使用朴素贝叶斯分类器对推文进行分类:一些问题 [英] Using a Naive Bayes Classifier to classify tweets: some problems

问题描述

除其他资源外，在Stackoverflow上的各种文章中，我正在尝试实现自己的PHP分类器，以将推文分类为肯定，中性和否定类.在编码之前，我需要进行处理.我的思路和示例如下:

Using, amongst other sources, various posts here on Stackoverflow, I'm trying to implement my own PHP classier to classify tweets into a positive, neutral and negative class. Before coding, I need to get the process straigt. My train-of-thought and an example are as follows:

                                  p(class) * p(words|class)
 Bayes theorem: p(class|words) =  ------------------------- with
                                           p(words)
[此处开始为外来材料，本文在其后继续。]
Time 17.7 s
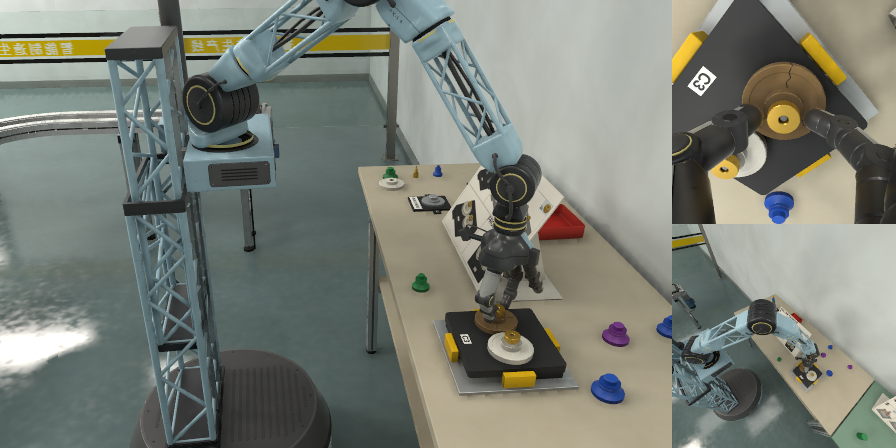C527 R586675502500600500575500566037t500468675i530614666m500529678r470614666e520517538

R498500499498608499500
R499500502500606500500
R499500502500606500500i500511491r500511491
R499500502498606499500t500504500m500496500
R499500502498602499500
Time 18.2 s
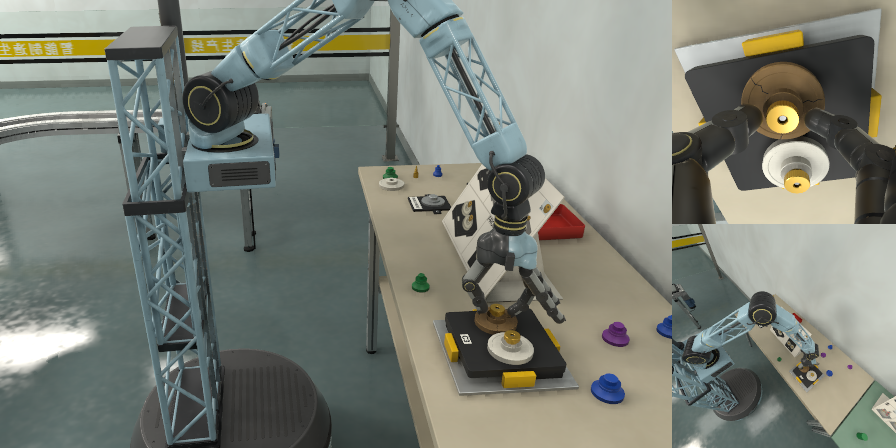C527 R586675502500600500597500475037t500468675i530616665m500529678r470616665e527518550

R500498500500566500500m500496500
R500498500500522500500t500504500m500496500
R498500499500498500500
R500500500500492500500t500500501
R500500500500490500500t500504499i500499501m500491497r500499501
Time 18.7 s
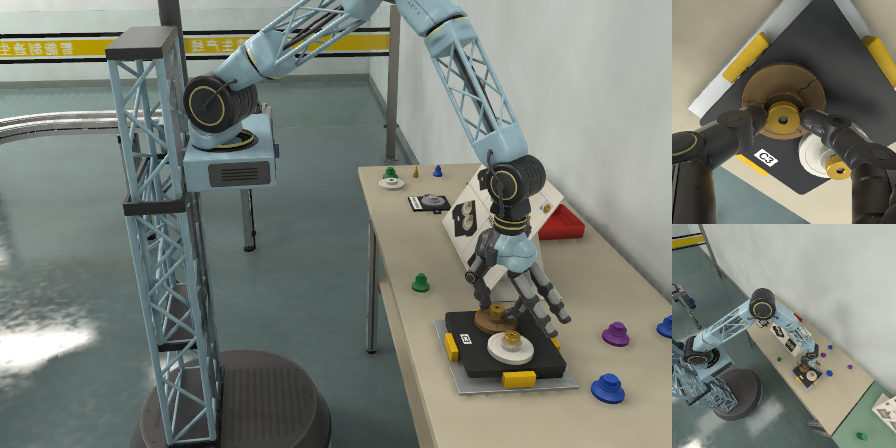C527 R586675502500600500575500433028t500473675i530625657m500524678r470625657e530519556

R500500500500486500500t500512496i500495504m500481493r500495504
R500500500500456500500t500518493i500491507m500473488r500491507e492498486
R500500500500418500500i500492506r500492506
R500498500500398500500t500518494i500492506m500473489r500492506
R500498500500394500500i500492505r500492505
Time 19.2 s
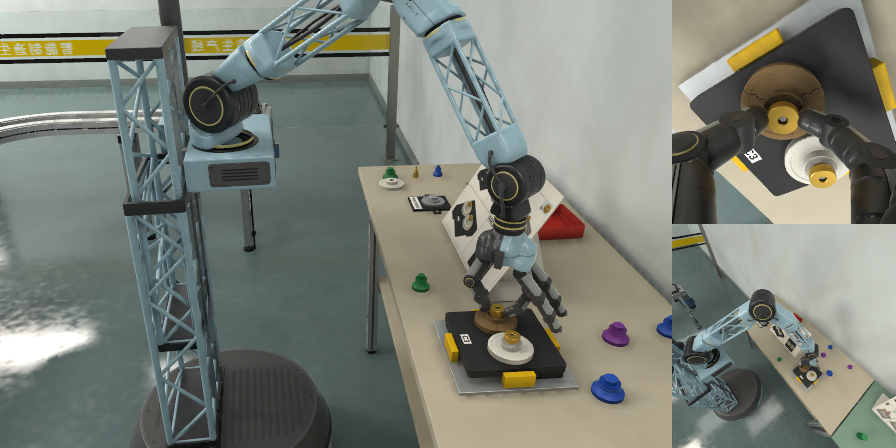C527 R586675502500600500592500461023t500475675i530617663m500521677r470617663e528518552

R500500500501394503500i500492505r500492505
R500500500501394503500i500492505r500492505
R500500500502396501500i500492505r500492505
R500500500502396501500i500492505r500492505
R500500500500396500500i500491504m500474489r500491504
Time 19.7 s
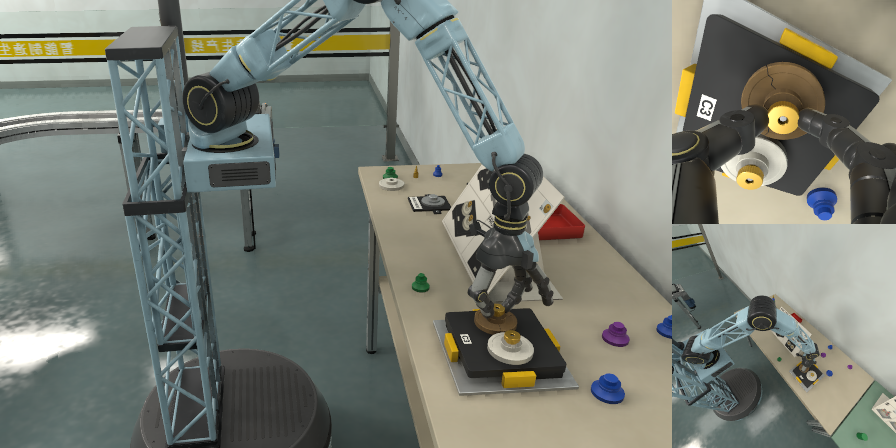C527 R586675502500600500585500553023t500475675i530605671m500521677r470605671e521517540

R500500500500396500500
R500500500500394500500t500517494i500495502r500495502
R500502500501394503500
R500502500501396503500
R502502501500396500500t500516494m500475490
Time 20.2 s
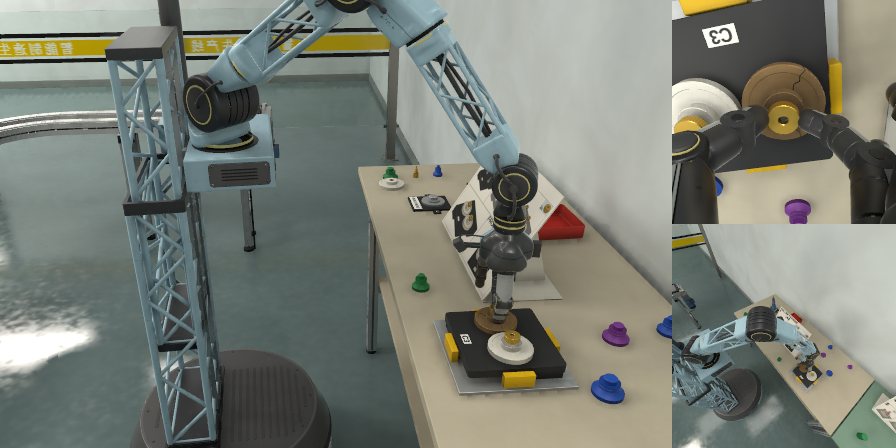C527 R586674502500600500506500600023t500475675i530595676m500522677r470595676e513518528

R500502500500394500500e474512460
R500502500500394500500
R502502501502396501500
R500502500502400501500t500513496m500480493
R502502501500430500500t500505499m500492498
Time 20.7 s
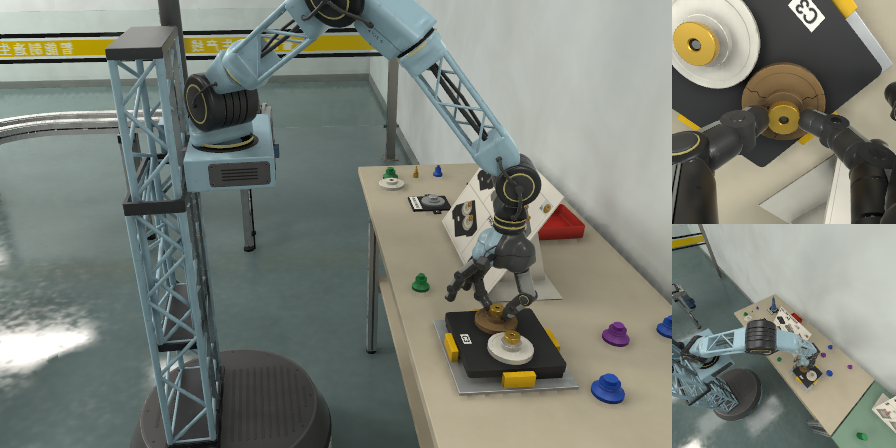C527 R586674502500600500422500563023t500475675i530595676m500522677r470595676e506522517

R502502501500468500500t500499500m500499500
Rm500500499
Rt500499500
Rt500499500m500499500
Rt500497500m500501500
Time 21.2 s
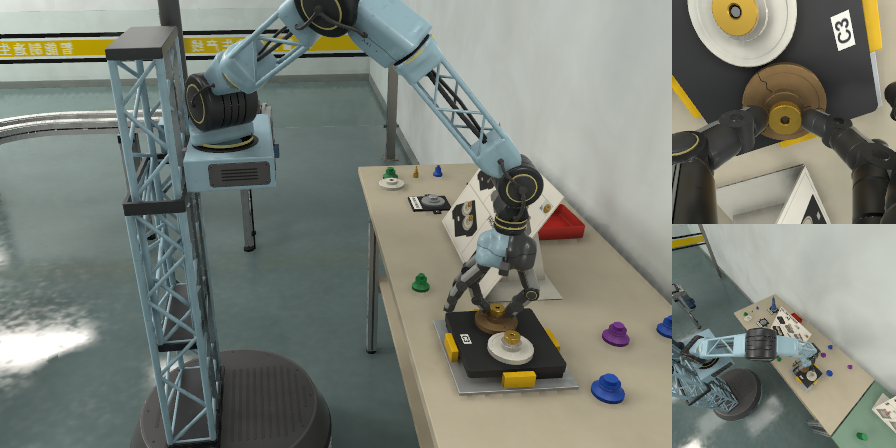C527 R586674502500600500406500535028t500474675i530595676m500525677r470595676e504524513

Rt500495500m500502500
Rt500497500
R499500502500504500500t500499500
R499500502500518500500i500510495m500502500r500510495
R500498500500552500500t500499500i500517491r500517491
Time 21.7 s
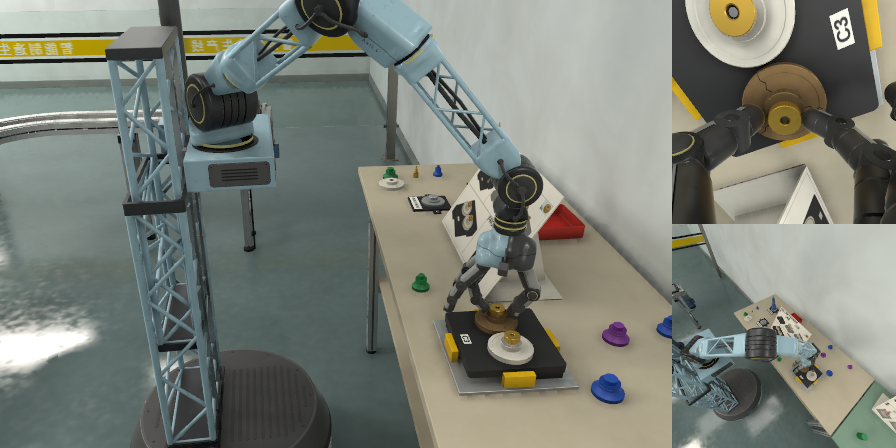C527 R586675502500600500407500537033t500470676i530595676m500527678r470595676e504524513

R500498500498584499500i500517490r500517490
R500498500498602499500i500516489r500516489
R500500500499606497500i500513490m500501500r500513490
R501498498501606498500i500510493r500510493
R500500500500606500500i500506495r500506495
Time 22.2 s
 assumption that p(words) is the same for every class leads to calculating
 arg max p(class) * p(words|class) with
 p(words|class) = p(word1|class) * p(word2|topic) * ... and
 p(class) = #words in class / #words in total and

                 p(word, class)                       1
 p(word|class) = -------------- = p(word, class) * -------- =
                    p(class)                       p(class)

 #times word occurs in class    #words in total  #times word occurs in class
 --------------------------- * --------------- = ---------------------------
       #words in total          #words in class        #words in class

 Example: 

 ------+----------------+-----------------+
 class | words          | #words in class |
 ------+----------------+-----------------+
 pos   | happy win nice | 3               |
 neu   | neutral middle | 2               |
 neg   | sad loose bad  | 3               |
 ------+----------------+-----------------+

 p(pos) = 3/8
 p(neu) = 2/8
 p(meg) = 3/8

 Calculate: argmax(sad loose)

 p(sad loose|pos) = p(sad|pos) * p(loose|pos) = (0+1)/3 * (0+1)/3 = 1/9
 p(sad loose|neu) = p(sad|neu) * p(loose|neu) = (0+1)/3 * (0+1)/3 = 1/9
 p(sad loose|neg) = p(sad|neg) * p(loose|neg) =     1/3 *     1/3 = 1/9

 p(pos) * p(sad loose|pos) = 3/8 * 1/9 = 0.0416666667
 p(neu) * p(sad loose|neu) = 2/8 * 1/9 = 0.0277777778
 p(neg) * p(sad loose|neg) = 3/8 * 1/9 = 0.0416666667 <-- should be 100% neg!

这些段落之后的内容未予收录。